Он подошел к калитке. Открыл ее.
— Проходите в дом, Антонина Васильевна. На улице стыло.

Она пошла за ним на ватных ногах. В горнице было тепло, пахло свежим хлебом и сушеными травами. Павел молча налил ей чаю в кружку, пододвинул вазочку с сушками. Сам сел напротив.

— Прости меня, сыночек… — Тоня рухнула перед ним на колени, прямо на домотканый половик. Часы и сберкнижка выпали из сумочки на пол. — Дура я была, малолетка сопливая! Всю жизнь проплакала! Я тебе деньги привезла, я тебе всё отдам, ты только не гони меня, Паша!

-3

Павел тяжело вздохнул. Встал, взял ее под локти и легко, как пушинку, усадил обратно на стул.
— Не надо этого, Антонина Васильевна. Не убивайтесь вы так.

— Паша, сыночек… — она заискивающе заглянула ему в глаза. — Ты простил меня? Скажи, что простил!

Он посмотрел на нее долго, внимательно. В его серых глазах не было ни злобы, ни ненависти. В них была абсолютная, звенящая пустота. Так смотрят на незнакомого попутчика в поезде, который рассказывает свою скучную жизнь.

— Я на вас зла не держу, — спокойно сказал Павел. — Чего уж там. Дело прошлое. Бог вам судья. За то, что родили и в сугроб не кинули, а до крыльца донесли — спасибо. На этом всё.

Тоня замерла. Холод пополз по спине.
— Как всё, Паш? Я же мать твоя… Кровь родная.

Павел покачал головой. Он подошел к серванту, достал старую, потертую фотографию в деревянной рамке. На ней была полная, улыбчивая женщина в платке.

-4

— Вот моя мать. Евдокия Петровна.
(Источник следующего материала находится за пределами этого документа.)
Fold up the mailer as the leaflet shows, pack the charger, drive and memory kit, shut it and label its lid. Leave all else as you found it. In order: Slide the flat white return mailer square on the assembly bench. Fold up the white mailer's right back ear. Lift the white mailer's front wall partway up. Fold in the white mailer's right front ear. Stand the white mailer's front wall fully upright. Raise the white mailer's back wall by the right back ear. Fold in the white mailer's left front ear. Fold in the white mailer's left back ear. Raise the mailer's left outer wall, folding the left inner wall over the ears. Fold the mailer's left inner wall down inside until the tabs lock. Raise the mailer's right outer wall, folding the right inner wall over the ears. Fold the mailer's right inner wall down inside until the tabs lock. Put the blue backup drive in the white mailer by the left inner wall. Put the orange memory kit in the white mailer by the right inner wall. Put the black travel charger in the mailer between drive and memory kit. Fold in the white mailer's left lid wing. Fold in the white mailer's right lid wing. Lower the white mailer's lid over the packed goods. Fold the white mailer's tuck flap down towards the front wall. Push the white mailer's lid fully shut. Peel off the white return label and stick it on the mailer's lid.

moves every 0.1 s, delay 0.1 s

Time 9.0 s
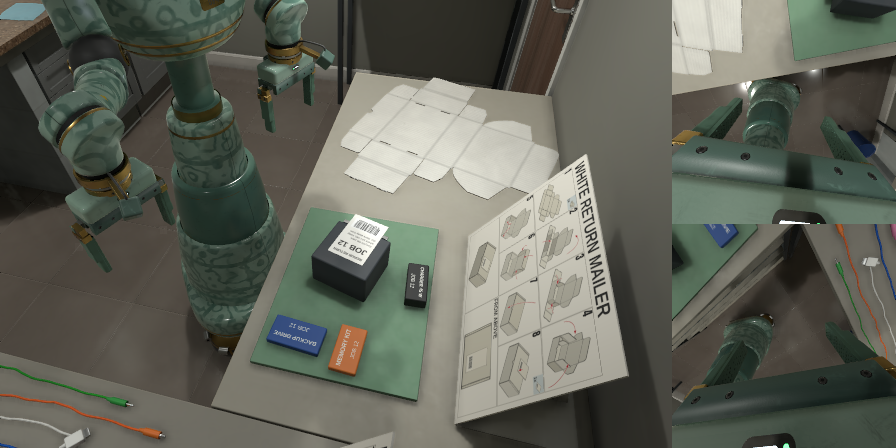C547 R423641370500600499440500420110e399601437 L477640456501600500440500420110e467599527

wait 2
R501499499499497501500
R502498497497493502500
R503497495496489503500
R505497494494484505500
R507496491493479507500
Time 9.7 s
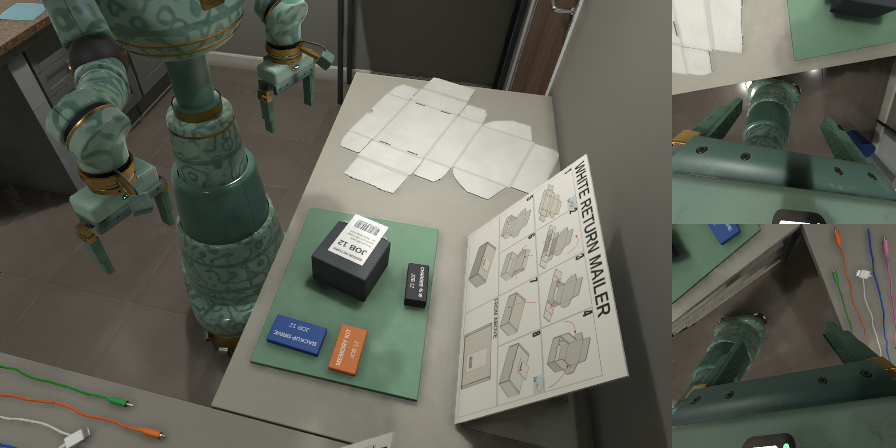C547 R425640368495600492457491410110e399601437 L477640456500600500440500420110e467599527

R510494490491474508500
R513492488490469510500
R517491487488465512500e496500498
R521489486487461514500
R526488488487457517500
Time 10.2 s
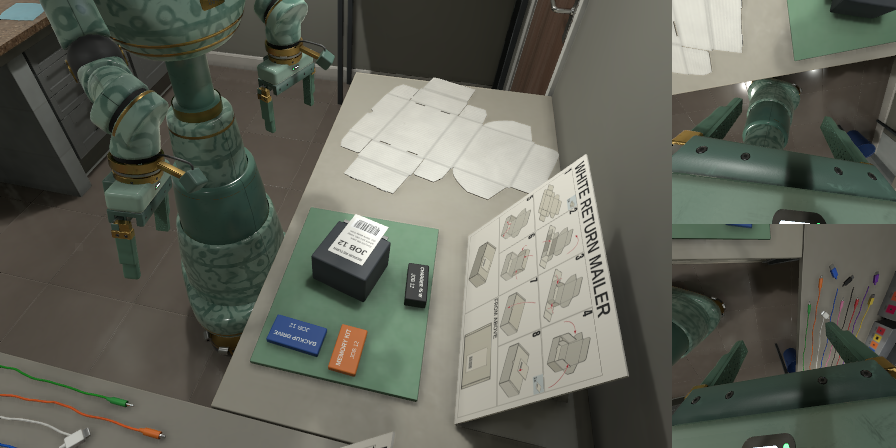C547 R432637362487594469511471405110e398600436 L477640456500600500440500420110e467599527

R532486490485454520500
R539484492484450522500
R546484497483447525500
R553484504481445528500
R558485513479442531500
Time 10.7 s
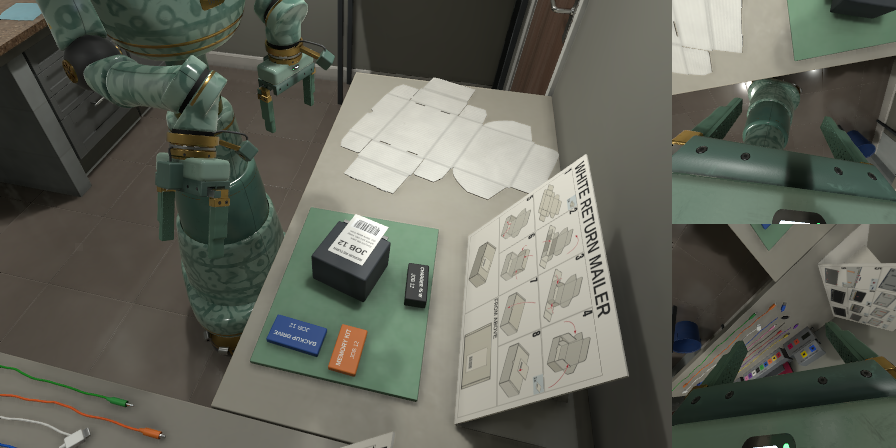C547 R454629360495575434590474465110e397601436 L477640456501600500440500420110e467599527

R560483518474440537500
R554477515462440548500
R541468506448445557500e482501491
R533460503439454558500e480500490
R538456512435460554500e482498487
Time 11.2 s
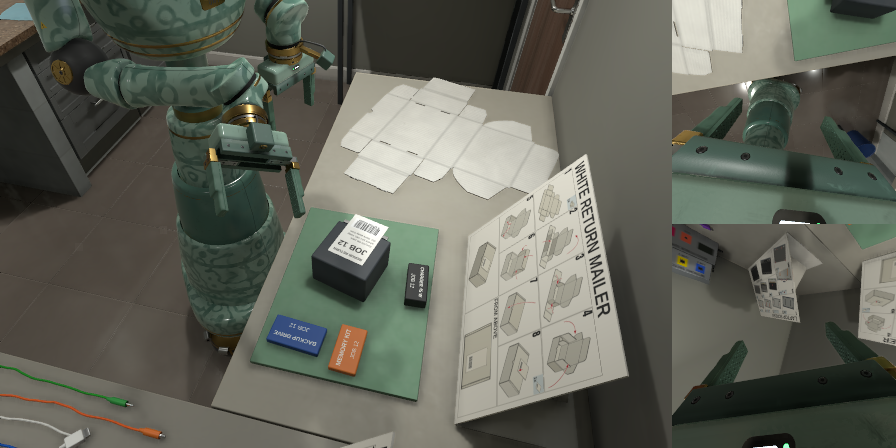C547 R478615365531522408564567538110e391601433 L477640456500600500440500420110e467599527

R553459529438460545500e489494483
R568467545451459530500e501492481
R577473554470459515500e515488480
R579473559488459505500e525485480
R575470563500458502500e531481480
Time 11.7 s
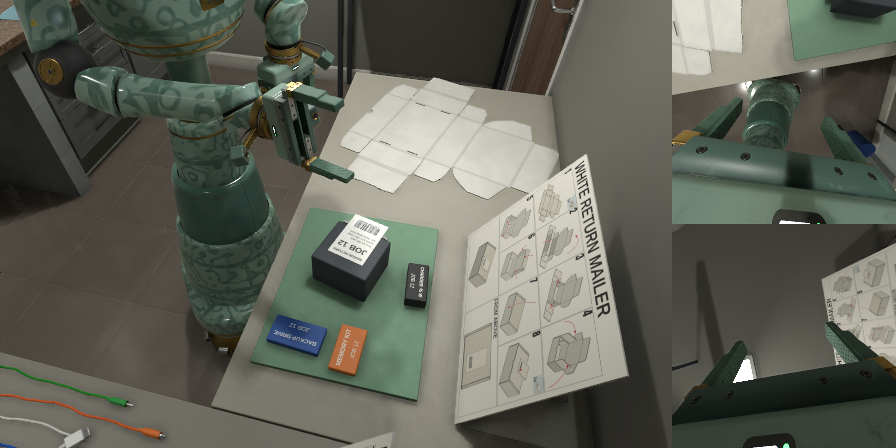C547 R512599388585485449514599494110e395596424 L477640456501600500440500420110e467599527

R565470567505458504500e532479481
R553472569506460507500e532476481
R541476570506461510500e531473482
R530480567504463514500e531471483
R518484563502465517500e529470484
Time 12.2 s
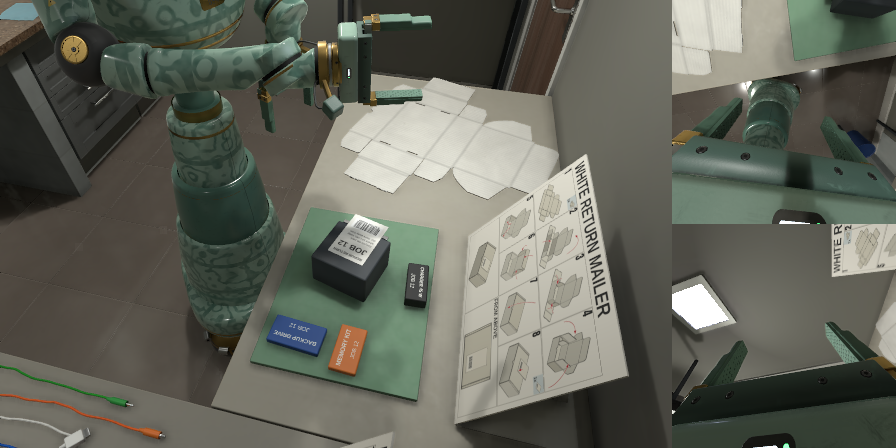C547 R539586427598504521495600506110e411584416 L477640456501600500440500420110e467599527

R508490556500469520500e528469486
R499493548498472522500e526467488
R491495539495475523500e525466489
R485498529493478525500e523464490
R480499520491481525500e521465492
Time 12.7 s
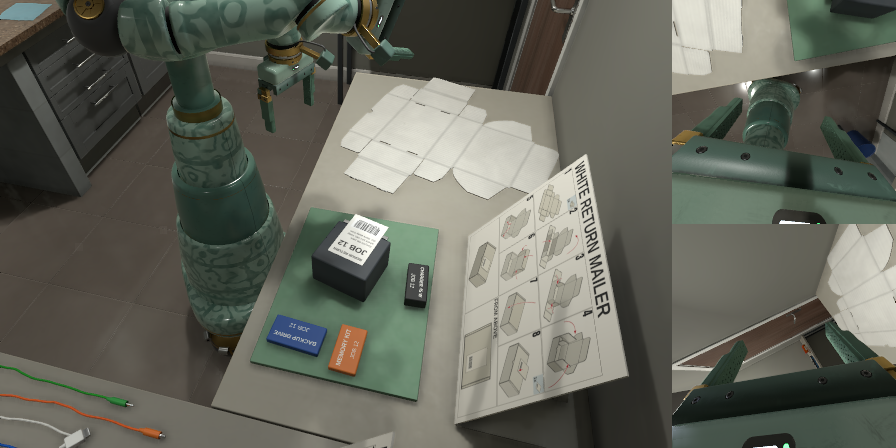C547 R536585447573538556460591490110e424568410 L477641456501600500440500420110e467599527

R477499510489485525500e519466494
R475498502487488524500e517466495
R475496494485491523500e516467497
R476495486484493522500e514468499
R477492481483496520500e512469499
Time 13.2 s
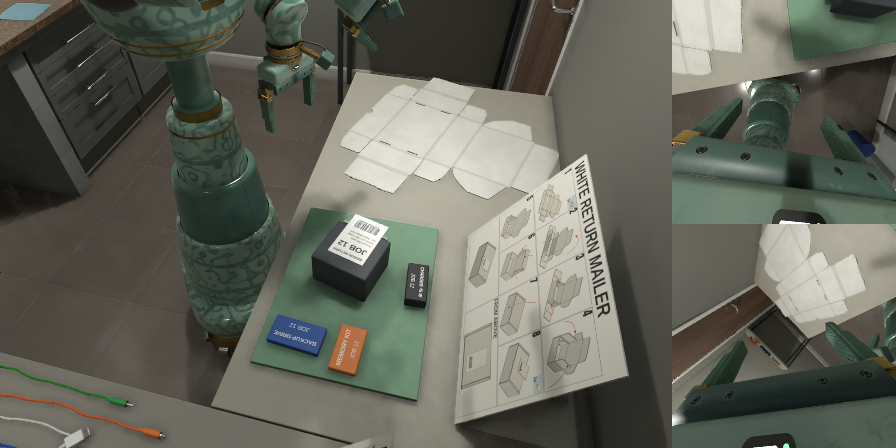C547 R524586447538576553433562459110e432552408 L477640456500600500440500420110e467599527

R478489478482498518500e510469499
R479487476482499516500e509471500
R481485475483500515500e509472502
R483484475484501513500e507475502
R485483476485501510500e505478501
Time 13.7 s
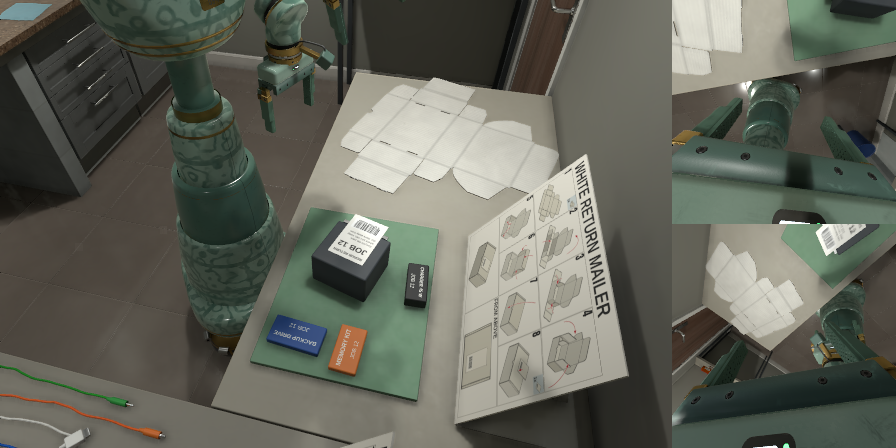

Она меня в пять лет из приюта забрала. Сопли мне вытирала, ночами со мной сидела, когда я воспалением легких болел. В люди вывела. Три года как на погосте лежит… А вы, Антонина Васильевна, просто женщина, которая меня родила. Вы мне никто.

Он аккуратно поднял с пола сберкнижку и дорогие часы, положил их перед Тоней на стол.
— Заберите. У меня всё есть. Дом полная чаша, жена, трое детей. Нам чужого не надо. Пейте чай, Антонина Васильевна, да поезжайте с Богом. Нам завтра свиней колоть, вставать рано.

Тоня вышла из дома как во сне. Она села в такси. Машина тронулась, оставляя позади крепкий дом, из трубы которого мирно вился дымок.

Она думала, что найдя сына, сбросит свой камень с души. Но оказалось, что самое страшное наказание — это не когда тебя проклинают. Самое страшное — когда в глазах твоего ребенка для тебя вообще ничего нет. Ни любви, ни ненависти. Только вежливое равнодушие чужого человека. И с этим камнем ей теперь придется лежать в земле.